The new Directive 2014/95/EU introduces further corporate social responsibility reporting obligations for all large PIEs (employing, on a consolidated basis, an average of 500 employees during the financial year).Such entities are required to include, in the annual management report, an additional non-financial statement containing information to the extent necessary for an understanding of the undertaking’s development, performance, position and impact of its activity, relating to, as a minimum: environmental, social and employee matters; respect for human rights; anti-corruption and bribery matters, including:

  1. a brief description of an undertaking's business model;
  2. a description of the policies pursued by the undertaking in relation to those matters, including due diligence processes implemented;
  3. the outcome of those policies;
  4. the principal risks related to those matters linked to the undertaking's operations including, where relevant and proportionate, its business relationships, products or services which are likely to cause adverse impacts in those areas, and how to manage those risks; and
  5. non-financial key performance indicators relevant to the particular business.

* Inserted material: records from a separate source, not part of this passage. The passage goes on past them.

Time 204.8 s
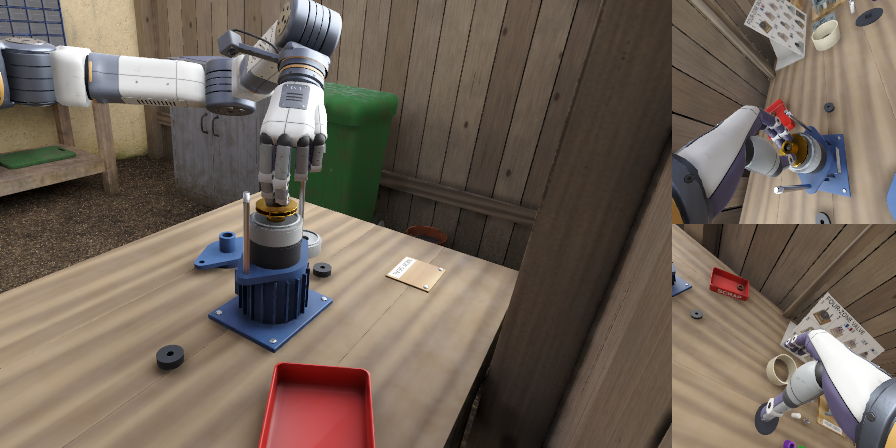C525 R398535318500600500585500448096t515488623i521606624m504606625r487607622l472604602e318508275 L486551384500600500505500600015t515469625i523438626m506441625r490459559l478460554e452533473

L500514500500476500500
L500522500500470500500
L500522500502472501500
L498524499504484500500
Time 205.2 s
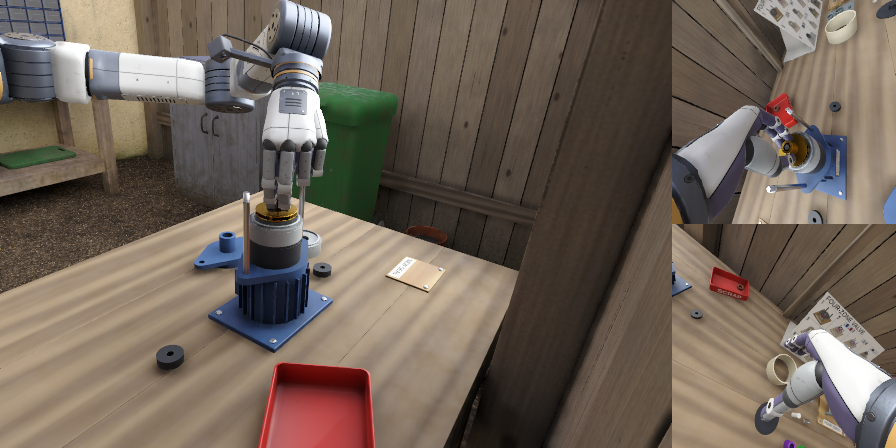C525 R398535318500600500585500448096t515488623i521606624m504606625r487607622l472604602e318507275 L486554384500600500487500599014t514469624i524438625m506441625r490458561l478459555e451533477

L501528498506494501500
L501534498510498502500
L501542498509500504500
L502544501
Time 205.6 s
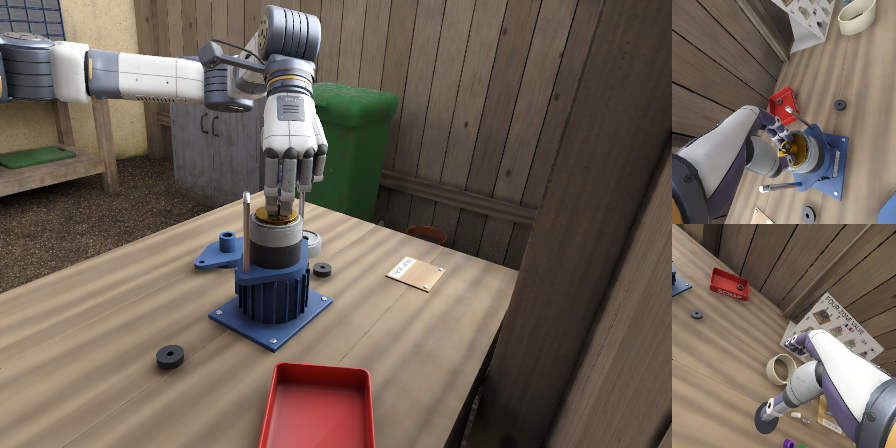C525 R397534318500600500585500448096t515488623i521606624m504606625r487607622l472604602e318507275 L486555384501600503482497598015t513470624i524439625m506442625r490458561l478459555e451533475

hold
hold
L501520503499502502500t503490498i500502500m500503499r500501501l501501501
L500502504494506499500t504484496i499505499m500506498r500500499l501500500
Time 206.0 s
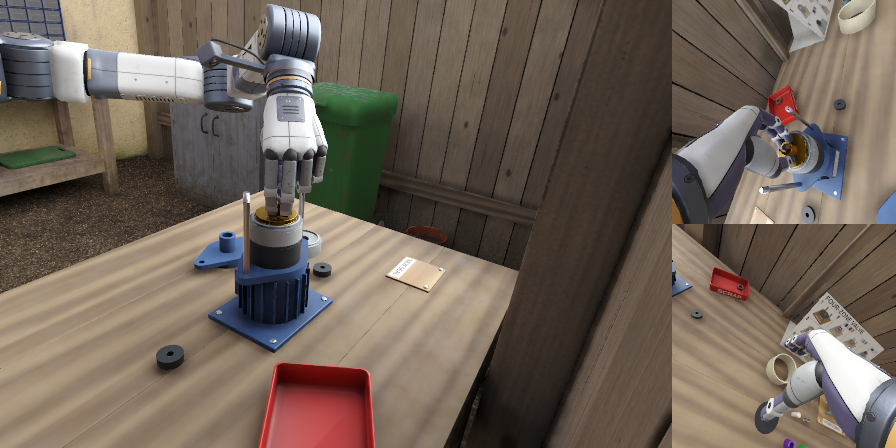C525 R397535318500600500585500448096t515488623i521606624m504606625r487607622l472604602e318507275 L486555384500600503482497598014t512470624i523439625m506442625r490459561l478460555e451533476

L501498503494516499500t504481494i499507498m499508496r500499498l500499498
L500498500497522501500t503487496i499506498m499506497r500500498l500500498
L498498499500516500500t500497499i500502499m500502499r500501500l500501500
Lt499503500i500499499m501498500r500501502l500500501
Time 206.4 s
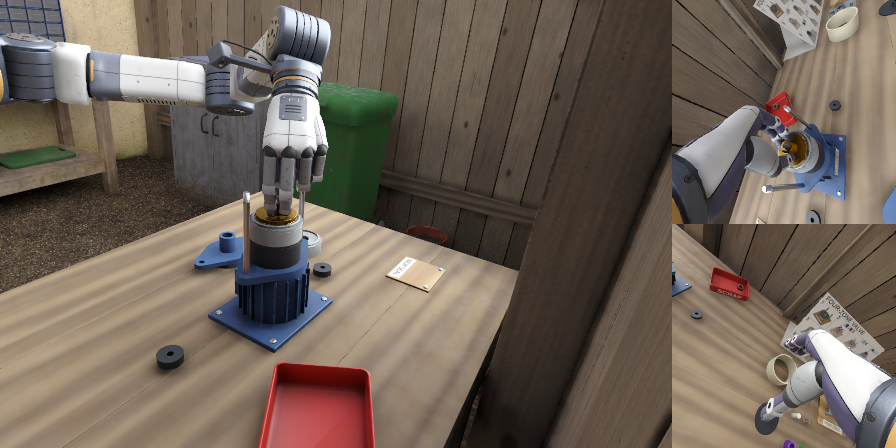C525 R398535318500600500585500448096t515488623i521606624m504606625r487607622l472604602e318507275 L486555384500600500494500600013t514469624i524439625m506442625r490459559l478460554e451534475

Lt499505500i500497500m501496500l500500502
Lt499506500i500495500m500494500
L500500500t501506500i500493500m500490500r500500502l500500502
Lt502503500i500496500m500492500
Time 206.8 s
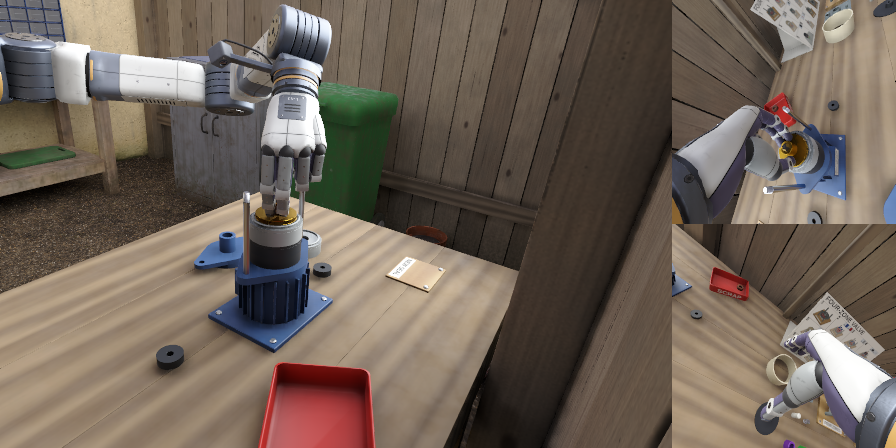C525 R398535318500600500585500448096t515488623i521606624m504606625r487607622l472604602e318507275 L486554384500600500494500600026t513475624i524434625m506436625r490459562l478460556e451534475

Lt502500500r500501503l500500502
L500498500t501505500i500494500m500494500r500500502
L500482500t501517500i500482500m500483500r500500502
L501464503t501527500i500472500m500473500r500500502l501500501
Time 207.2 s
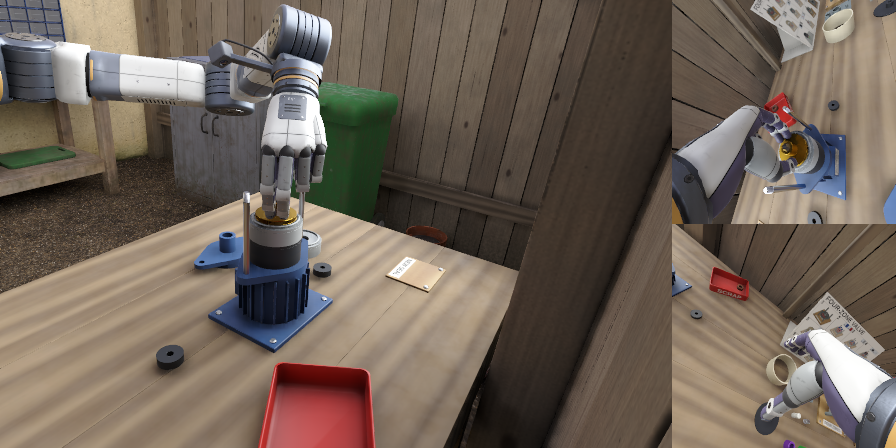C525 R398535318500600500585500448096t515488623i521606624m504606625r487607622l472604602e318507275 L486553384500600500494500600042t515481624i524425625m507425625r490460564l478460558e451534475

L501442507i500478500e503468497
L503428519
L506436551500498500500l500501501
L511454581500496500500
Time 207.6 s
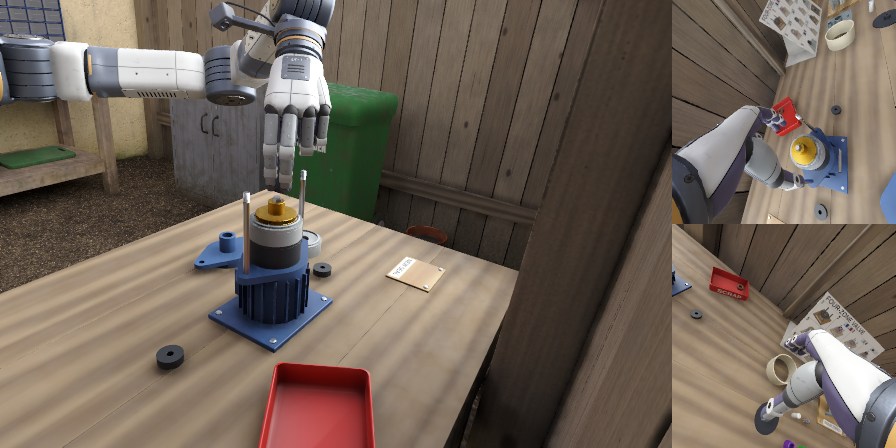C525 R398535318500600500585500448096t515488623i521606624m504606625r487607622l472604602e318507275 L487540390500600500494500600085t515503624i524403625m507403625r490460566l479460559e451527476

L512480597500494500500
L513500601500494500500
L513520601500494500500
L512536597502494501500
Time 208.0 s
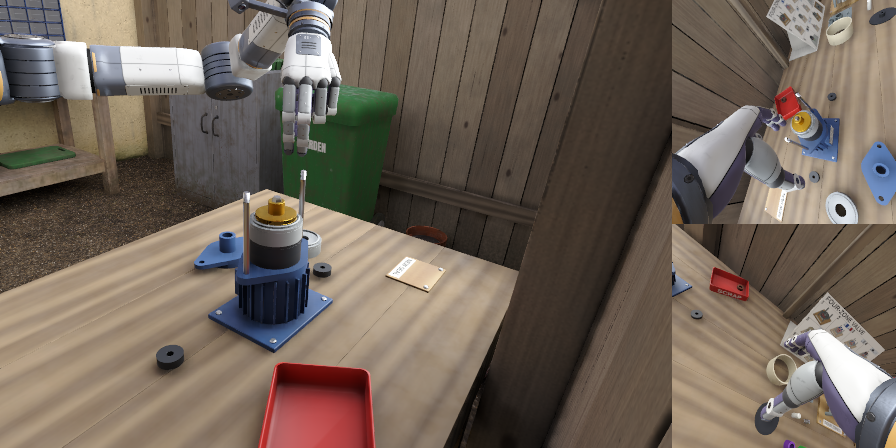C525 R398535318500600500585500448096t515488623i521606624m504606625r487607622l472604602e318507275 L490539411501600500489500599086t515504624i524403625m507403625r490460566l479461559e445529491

The reporting is based on a “comply or explain principle” meaning that when an undertaking does not pursue policies in relation to one or more of those matters, the non-financial statement must provide a clear and reasoned explanation for not doing so.

The commission shall prepare non-binding guidelines on methodology for reporting non-financial information, including non-financial key performance indicators, general and sectoral, with a view to facilitating relevant, useful and comparable disclosure of non-financial information. These guidelines are expected by 6 December 2016 and the commission shall first consult relevant stakeholders.

Diversity Policy

Directive 2014/95/EU also introduces a new section to be included in the ‘corporate governance statement’ to be prepared in accordance with the Accounting Directive, whereby a description is to be given of the diversity policy applied in relation to the undertaking’s administrative, management and supervisory bodies with regard to aspects such as age, gender, or education and professional backgrounds; the objective of that diversity policy; how it has been implemented; and the results in the reporting period. If no such policy is applied, the statement shall contain an explanation as to why this is the case (‘comply or explain’).


1. Defined as undertakings with any activity involving the exploration, prospection, discovery, development, and extraction of inter alia minerals, oil, natural gas deposits, etc.

 

DISCLAIMER: Because of the generality of this update, the information provided herein may not be applicable in all situations and should not be acted upon without specific legal advice based on particular situations.